Washington s’époumone sur l’expansionnisme chinois qui ‘menace’ ses alliés en Asie-Pacifique. Mais la réalité est que Washington vit dans le passé de sa gloire révolue. Les blocs commerciaux, comme la Coopération économique Asie-Pacifique (APEC), se rendent compte que leur pain est beurré par la Chine, pas par les États-Unis. Le discours de Washington, son ‘tenir tête à la Chine’, n’est que mots creux, vides de sens. Il ne signifie pas grand-chose pour les pays attirés par les avantages de leur développement économique et des investissements chinois.

Taiwan en est l’exemple. Contrairement au ‘Taiwan libre’ du discours de Washington, de plus en plus de pays asiatiques respectueux du point de vue chinois, considèrent que cette province est renégate, réduisent leurs liens bilatérales avec Taiwan. La position des États-Unis n’est que parler creux, tandis que les relations des autres pays sont établies sur des exigences économiques matérielles. Et respecter la sensibilité de Pékin est pour eux un choix avisé.

Un récent article du New York Times a très bien illustré l’évolution des contours de l’ordre économique mondial. Il confirme ce que bien d’autres observent, à savoir que la Chine est en passe de supplanter les États-Unis à la première place de l’économie mondiale. Dans les années 1980, d’après le New York Times, près de 75% de la population chinoise était dans l’extrême pauvreté. De nos jours, moins de 1% est dans cette situation. Pour les États-Unis, la trajectoire est l’inverse, de plus en plus de gens subissant le manque.

Les projets économiques stratégiques chinois, l’initiative One Belt One Road, qui vise à intégrer le développement régional sous sa direction et avec ses finances, ont déjà créé un ordre mondial analogue à celui du capital étasunien des décennies de l’après-guerre.

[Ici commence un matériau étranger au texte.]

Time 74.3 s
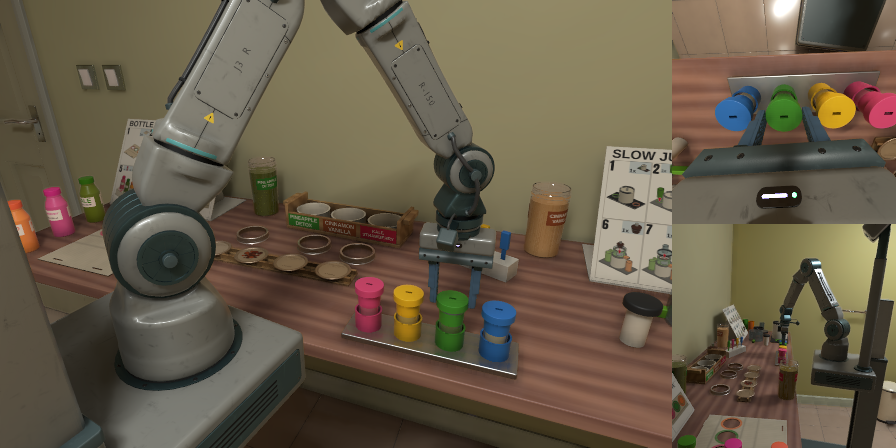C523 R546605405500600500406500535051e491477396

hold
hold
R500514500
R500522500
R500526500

Des spécialistes et des politiciens étasuniens, le vice-président Mike Pence, par exemple, peuvent bien dénigrer les mesures économiques chinoises en disant qu’elles créent le ‘piège de l’endettement’ des autres pays. Mais la réalité est que ces autres pays sont attirés par le leadership dynamique de la Chine.

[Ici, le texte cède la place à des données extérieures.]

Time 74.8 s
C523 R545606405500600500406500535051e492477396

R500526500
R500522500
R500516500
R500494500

La vision du développement économique de Pékin est plus éclairée et viable que celle des Étasuniens et des Européens. Le leitmotiv de la Chine et de la Russie repose essentiellement sur le développement multipolaire et le partenariat mutuel. L’économie mondiale ne fait pas que passer d’un pays hégémonique – les États-Unis – vers un autre tyran impérial – la Chine.

Fait paraissant incontournable, les jours de l’empire étasunien sont révolus. Sa vigueur capitaliste s’est dissipée il y a plusieurs décennies. Régnant dans les relations entre Washington et Pékin, l’agitation et la rancœur sont le fait de la classe dirigeante étasunienne, qui voudrait recréer le rêve de son ancien dynamisme. Washington veut que la Chine sacrifie son développement pour, d’une façon ou d’une autre, relancer la société étasunienne. Cela n’arrivera pas.

Ça ne veut pas dire que la société étasunienne ne pourra jamais se régénérer. Elle le pourrait, tout comme l’Europe. Mais cela exige de restructurer le système économique en faisant revivre la démocratie. Le ‘bon vieux temps’ du capitalisme est mort. L’empire étasunien, comme les empires européens, est obsolète.

Voilà, passé sous silence, le sujet numéro 1 de l’ordre du jour au sommet du G20. Bye bye l’empire étasunien.

Ce que les États-Unis doivent faire, c’est se régénérer en réinventant l’ordre économique social, basé sur le développement démocratique, au lieu du profit privé d’une minorité d’apparatchiks capitalistes.

S’ils ne le font pas, la vaine alternative sera l’échec des dirigeants politiques étasuniens qui tentent de forcer la Chine, et d’autres, à payer leur avenir. Cela ne mène qu’à la guerre.